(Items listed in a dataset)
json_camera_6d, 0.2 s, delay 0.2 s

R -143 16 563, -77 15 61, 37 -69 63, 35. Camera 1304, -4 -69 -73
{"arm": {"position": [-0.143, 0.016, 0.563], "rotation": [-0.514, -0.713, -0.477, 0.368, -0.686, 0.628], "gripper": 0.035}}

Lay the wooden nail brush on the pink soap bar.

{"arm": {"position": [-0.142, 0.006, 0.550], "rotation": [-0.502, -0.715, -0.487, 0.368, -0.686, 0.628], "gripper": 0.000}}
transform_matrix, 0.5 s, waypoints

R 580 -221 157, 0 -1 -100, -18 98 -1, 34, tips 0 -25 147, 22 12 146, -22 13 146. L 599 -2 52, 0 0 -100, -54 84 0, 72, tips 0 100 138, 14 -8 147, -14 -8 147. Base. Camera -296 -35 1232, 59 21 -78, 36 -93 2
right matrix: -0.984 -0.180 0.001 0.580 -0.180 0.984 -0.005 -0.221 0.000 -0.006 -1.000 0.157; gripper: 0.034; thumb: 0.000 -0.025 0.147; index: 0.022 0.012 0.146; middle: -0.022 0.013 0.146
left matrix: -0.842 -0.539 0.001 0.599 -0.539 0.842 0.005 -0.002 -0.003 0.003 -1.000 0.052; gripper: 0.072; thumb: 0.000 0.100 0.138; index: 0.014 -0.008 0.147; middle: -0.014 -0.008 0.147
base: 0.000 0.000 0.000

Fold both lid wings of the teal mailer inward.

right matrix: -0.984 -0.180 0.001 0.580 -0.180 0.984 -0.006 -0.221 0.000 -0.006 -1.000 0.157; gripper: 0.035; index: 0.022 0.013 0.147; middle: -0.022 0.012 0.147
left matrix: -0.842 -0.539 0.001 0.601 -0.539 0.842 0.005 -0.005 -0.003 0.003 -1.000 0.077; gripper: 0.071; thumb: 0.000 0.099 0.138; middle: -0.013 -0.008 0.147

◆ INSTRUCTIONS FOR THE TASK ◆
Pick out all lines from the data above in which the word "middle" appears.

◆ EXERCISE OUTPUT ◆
right matrix: -0.984 -0.180 0.001 0.580 -0.180 0.984 -0.005 -0.221 0.000 -0.006 -1.000 0.157; gripper: 0.034; thumb: 0.000 -0.025 0.147; index: 0.022 0.012 0.146; middle: -0.022 0.013 0.146
left matrix: -0.842 -0.539 0.001 0.599 -0.539 0.842 0.005 -0.002 -0.003 0.003 -1.000 0.052; gripper: 0.072; thumb: 0.000 0.100 0.138; index: 0.014 -0.008 0.147; middle: -0.014 -0.008 0.147
right matrix: -0.984 -0.180 0.001 0.580 -0.180 0.984 -0.006 -0.221 0.000 -0.006 -1.000 0.157; gripper: 0.035; index: 0.022 0.013 0.147; middle: -0.022 0.012 0.147
left matrix: -0.842 -0.539 0.001 0.601 -0.539 0.842 0.005 -0.005 -0.003 0.003 -1.000 0.077; gripper: 0.071; thumb: 0.000 0.099 0.138; middle: -0.013 -0.008 0.147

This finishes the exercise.